余榆有了某种猜想,心倏然一漏,一阵恐慌袭来。
她下意识转头去看古静美,对方笑得温婉,手间早已拎起一个小小白色挎包,端庄安静地站在原地等待徐暮枳。
余榆脱口而出:“你们……”
谈上了?
后面那几个字在舌尖上蹦哒着,即将出口的一瞬,又被理智生生摁回去。
她望向徐暮枳,欲图从他眼里看出点否认之意。
可他只抬手随意往后抓了一把头发,似乎并不在意……准确来说,是不太在意旁人对此的误解,亦或者看法。
余榆知道,其实这模样多少藏着危险,稍有不慎便会惹怒他。
她再不敢说了。
她想起上次自己与徐新桐插手他的私事,他那样生气。
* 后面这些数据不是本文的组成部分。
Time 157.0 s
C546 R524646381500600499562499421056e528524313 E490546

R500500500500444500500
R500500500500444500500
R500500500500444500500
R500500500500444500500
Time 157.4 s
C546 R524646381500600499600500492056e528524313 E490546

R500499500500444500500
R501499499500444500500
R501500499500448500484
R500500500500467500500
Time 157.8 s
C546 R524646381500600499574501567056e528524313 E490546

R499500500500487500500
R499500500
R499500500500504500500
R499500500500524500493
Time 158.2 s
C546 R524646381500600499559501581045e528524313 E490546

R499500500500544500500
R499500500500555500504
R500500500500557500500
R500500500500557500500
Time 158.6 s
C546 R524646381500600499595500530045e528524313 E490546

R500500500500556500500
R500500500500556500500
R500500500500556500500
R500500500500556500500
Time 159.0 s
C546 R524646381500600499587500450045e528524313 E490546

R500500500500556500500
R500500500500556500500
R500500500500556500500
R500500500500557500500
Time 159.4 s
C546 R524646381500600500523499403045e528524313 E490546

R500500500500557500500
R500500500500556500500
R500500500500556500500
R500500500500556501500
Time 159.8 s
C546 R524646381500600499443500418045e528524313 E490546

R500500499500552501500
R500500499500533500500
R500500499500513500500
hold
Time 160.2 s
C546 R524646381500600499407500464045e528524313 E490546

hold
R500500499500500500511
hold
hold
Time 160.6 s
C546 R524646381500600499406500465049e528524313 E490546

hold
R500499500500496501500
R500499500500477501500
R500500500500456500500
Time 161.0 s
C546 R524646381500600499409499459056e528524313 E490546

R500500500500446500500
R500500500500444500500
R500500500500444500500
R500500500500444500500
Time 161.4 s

自己今日若再多问,恐怕落不下什么好印象。
余榆从没这样憋闷过,她有些难受,也有些难过。但比起这些,她更害怕他生气。
“你要走了吗?”余榆问道。
徐暮枳淡淡嗯了声,手触到行李箱后,又忽然想起一桩事,对她道:“我有东西给你,你等等。”
古静美见状,也很识趣,浅浅笑道:“那我先去开车。爷爷我走啦,小妹妹再见。”
徐胜利连声点头,赶紧站起身来送古静美。
二人推辞着走到门边。
余榆眼珠子一转,放下香蕉,后脚就跟着徐暮枳进了他的房间。
徐暮枳的个人房间里没有任何元素。
一点也不像她的房间,布满她和徐新桐、周杰伦的照片和物什,以及属于他的东西。
他的房间很清冷,被子叠得整整齐齐,真的就像席津上次所说,像块豆腐。
除此之外,一只衣柜、一张书桌,书桌上一盏灯,书架琳琅满目,摆放着各类文学著作与理学知识看点。
人要离去,窗帘便严严实实拉上。氛围以此更浓,余榆鼻翼间嗅到他身上的同款木质香调。
如果有机会,她一定要去香水店里一款一款地试,她想知道这是哪款香水,不刺鼻,却能勾得人心痒痒。
徐暮枳见小姑娘跟了进来,门开着也没怎么介意,把手上那本笔记递给她。
“你上次不是找我要笔记么?这上面有我上学那会儿的文摘,报纸、文章段落、还有我自己记录的一些好词好句,总结的万能模板和材料。”
余榆接过那本厚厚的笔记,粗略一翻,见里面贴的写的都有,拿在手心里有夯实的感觉。
“还是那句话,学语文重在积累和总结,其他别的技巧和规划,我也不一定能教得过李老师。但你要实在不懂,就微信联系我。”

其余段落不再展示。